A recent study published in the American Journal of Preventive Cardiology found that higher vitamin D doses do not improve heart health in older adults with low vitamin D levels. The research, conducted at Beth Israel Deaconess Medical Center in Boston, involved 688 participants with an average age of 76.5 years.

The study compared the effects of different doses of vitamin D3 supplementation on two markers of subclinical cardiac disease: high-sensitivity cardiac troponin I (hs-cTnI) and N-terminal pro-b-type natriuretic peptide (NT-proBNP). These markers are associated with cardiac injury and strain, respectively.

Participants were randomized into one of four groups, receiving either 200, 1000, 2,000, or 4,000 international units (IU) per day of vitamin D3 supplementation. Blood levels of the markers of cardiovascular disease were measured at baseline, and at three-, 12- and 24-month follow-up visits. Over the two-year follow-up period, researchers found no significant differences in changes to hs-cTnI or NT-proBNP levels between the groups.
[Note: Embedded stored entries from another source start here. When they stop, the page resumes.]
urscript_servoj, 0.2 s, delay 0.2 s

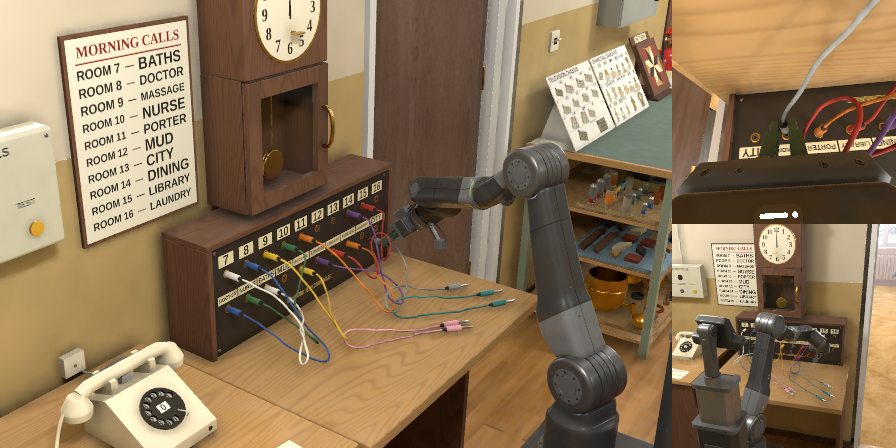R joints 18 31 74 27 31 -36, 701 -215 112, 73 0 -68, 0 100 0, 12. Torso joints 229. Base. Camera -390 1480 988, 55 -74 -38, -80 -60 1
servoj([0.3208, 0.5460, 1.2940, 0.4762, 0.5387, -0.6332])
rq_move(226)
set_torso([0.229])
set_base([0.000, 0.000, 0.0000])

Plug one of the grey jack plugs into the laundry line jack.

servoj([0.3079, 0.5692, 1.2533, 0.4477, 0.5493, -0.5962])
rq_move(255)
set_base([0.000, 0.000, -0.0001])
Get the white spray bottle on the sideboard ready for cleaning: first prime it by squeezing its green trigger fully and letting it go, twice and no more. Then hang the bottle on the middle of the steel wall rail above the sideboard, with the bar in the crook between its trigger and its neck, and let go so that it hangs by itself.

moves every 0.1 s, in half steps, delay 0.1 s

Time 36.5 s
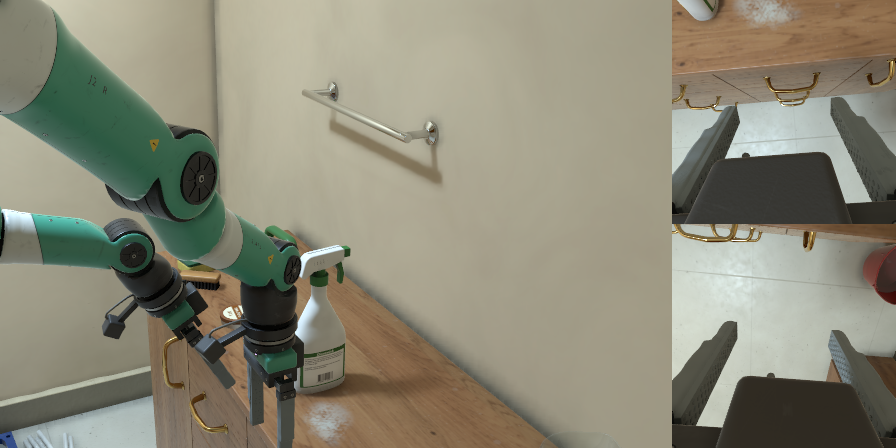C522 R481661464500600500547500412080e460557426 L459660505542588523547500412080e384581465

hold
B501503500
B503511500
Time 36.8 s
Dr. Katharine W. Rainer, lead author of the study, stated, “Our study decisively showed that vitamin D had no effect on the markers of cardiovascular disease over the two-year follow-up period, regardless of dose.”

These findings add to a growing body of evidence suggesting that vitamin D supplementation may not be effective in preventing cardiovascular disease, despite previous observational studies linking low vitamin D levels to increased cardiovascular risk.

Dr. Stephen P. Juraschek, senior author of the study, concluded, “While much work is needed to understand why vitamin D deficiency is associated with CVD, our study adds to the growing body of evidence that daily or monthly supplementation with vitamin D does not prevent CVD events or reduce markers of subclinical cardiac injury or strain.”

The researchers suggest that other factors, such as outdoor physical activity, may be better targets for preventive interventions in older adults.